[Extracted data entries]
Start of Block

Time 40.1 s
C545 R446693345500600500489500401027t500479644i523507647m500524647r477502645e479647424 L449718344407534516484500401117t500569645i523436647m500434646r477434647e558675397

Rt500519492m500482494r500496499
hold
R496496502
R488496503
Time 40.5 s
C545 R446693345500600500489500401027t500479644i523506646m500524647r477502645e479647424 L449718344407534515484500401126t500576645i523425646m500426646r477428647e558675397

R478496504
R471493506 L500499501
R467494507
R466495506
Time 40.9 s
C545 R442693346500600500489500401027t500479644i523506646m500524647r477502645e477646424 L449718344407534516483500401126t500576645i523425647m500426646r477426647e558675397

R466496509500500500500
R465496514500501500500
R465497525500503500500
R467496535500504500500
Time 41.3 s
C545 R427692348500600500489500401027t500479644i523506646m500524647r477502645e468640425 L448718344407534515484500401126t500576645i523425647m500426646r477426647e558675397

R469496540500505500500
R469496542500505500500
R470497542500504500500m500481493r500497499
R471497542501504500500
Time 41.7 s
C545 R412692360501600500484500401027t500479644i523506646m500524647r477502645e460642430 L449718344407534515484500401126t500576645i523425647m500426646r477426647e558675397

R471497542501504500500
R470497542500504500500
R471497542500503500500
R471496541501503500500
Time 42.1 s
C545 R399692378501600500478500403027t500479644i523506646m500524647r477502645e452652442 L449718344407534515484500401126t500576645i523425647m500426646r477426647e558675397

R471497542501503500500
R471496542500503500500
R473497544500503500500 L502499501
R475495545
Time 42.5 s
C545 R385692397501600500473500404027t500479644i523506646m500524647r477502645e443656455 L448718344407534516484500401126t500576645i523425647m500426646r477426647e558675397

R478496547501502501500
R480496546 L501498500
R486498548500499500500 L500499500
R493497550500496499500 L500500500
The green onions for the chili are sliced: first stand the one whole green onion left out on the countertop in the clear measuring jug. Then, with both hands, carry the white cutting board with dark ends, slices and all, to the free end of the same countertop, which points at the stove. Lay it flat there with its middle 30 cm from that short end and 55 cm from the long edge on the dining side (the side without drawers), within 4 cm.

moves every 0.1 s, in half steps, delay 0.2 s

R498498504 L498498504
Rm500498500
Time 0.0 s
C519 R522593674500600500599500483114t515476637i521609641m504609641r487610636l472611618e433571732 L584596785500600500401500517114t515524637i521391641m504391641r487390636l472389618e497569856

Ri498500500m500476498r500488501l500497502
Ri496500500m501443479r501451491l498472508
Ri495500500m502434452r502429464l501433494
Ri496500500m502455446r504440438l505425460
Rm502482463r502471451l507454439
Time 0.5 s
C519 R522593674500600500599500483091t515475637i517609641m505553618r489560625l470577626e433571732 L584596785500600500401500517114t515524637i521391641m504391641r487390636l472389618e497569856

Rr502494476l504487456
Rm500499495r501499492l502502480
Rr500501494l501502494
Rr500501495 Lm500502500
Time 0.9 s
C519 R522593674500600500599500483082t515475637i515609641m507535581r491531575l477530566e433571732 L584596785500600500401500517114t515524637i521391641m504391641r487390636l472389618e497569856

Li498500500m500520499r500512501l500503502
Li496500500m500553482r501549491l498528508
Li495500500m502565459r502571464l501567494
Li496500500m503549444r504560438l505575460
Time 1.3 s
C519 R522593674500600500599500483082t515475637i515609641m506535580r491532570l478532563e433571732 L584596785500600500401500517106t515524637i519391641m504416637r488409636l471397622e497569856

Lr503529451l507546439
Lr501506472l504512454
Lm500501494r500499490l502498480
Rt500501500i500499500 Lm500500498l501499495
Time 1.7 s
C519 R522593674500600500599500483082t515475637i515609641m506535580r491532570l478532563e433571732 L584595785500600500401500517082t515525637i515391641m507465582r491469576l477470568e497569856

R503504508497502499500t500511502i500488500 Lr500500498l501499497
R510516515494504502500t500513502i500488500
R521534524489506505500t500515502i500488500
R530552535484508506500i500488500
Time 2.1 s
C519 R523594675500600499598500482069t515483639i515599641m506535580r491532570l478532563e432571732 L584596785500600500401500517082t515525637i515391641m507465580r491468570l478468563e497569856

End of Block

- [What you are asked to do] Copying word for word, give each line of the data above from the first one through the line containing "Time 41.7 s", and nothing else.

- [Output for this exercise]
Time 40.1 s
C545 R446693345500600500489500401027t500479644i523507647m500524647r477502645e479647424 L449718344407534516484500401117t500569645i523436647m500434646r477434647e558675397

Rt500519492m500482494r500496499
hold
R496496502
R488496503
Time 40.5 s
C545 R446693345500600500489500401027t500479644i523506646m500524647r477502645e479647424 L449718344407534515484500401126t500576645i523425646m500426646r477428647e558675397

R478496504
R471493506 L500499501
R467494507
R466495506
Time 40.9 s
C545 R442693346500600500489500401027t500479644i523506646m500524647r477502645e477646424 L449718344407534516483500401126t500576645i523425647m500426646r477426647e558675397

R466496509500500500500
R465496514500501500500
R465497525500503500500
R467496535500504500500
Time 41.3 s
C545 R427692348500600500489500401027t500479644i523506646m500524647r477502645e468640425 L448718344407534515484500401126t500576645i523425647m500426646r477426647e558675397

R469496540500505500500
R469496542500505500500
R470497542500504500500m500481493r500497499
R471497542501504500500
Time 41.7 s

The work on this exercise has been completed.